Injecting Fault in Azure Cache for Redis using Azure Chaos Studio through Rest API (Part 2)

Pradip VS
Microsoft Azure
Published in
5 min readApr 26, 2022

This is in continuation to the previous part where I demonstrated how to create a Chaos Experiment to restart shards in Azure Cache for Redis through Portal and monitoring it using portal as well as Redis CLI commands.

In this blog, I will cover how to do the same experiment using REST API step by step, right from enabling targets with necessary capabilities, create experiments with target where the fault needs to be injected, add an appropriate role, and invoke the experiment.

Note: I built these demos using Postman.
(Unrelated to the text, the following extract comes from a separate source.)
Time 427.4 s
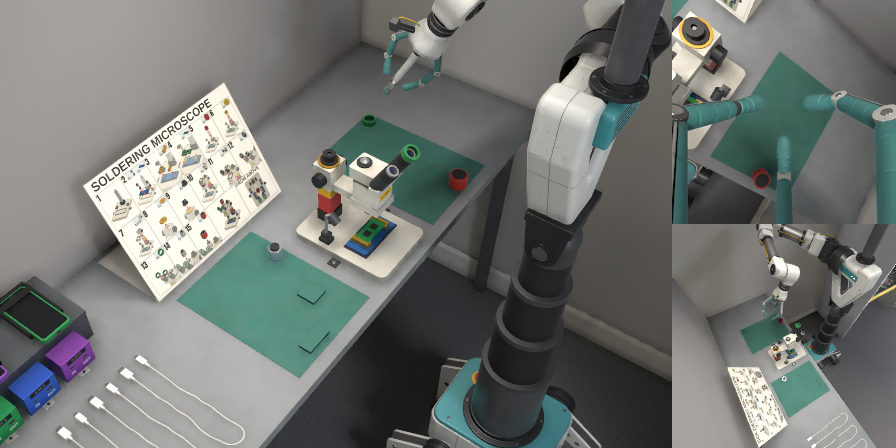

The same can be done using other REST API based tools and can be automated.

Injecting faults in Azure Redis using Azure Chaos Studio through Rest API

Let us see one by one,

In my experiment svdchaosredis is my redis cache name and chaosrg is the resource group name. Subscription id masked with a dummy one, please use your sub id to run the test successfully.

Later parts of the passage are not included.